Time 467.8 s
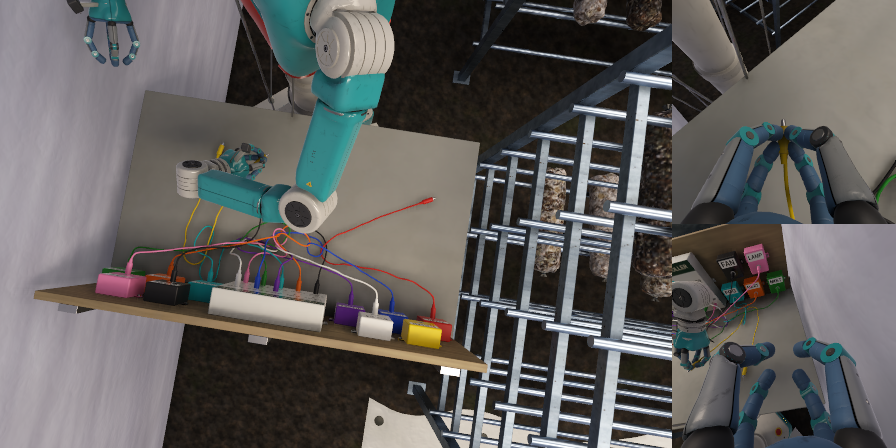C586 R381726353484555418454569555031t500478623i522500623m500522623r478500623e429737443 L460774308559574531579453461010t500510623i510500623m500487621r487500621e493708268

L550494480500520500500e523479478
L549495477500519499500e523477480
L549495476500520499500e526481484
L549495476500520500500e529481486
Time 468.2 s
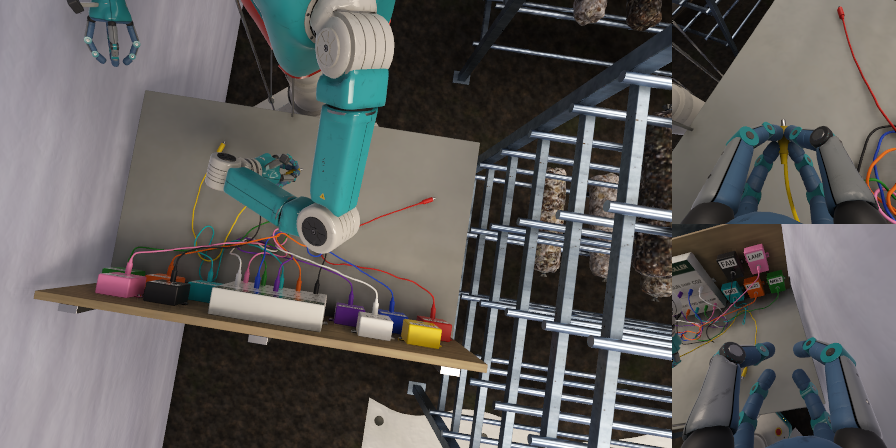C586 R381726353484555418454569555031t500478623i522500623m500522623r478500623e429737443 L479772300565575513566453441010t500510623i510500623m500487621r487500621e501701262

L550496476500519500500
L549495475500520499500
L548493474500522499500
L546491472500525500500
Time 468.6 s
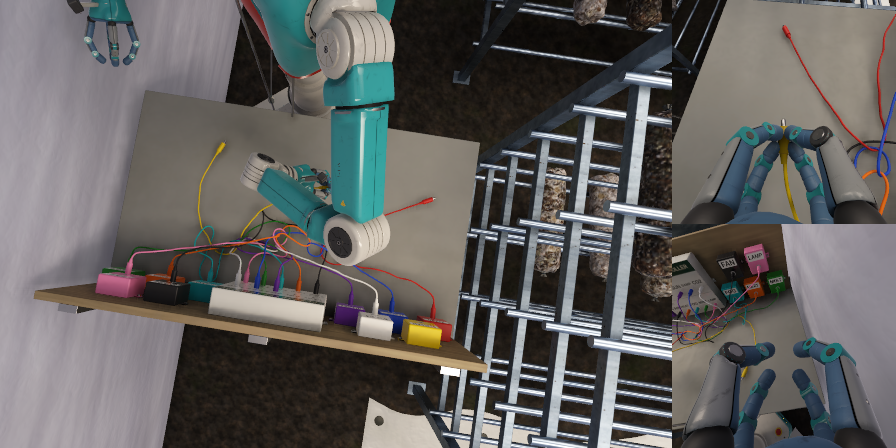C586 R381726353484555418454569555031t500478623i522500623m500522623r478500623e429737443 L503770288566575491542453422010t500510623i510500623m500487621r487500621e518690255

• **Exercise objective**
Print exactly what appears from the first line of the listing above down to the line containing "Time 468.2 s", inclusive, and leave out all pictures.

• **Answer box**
Time 467.8 s
C586 R381726353484555418454569555031t500478623i522500623m500522623r478500623e429737443 L460774308559574531579453461010t500510623i510500623m500487621r487500621e493708268

L550494480500520500500e523479478
L549495477500519499500e523477480
L549495476500520499500e526481484
L549495476500520500500e529481486
Time 468.2 s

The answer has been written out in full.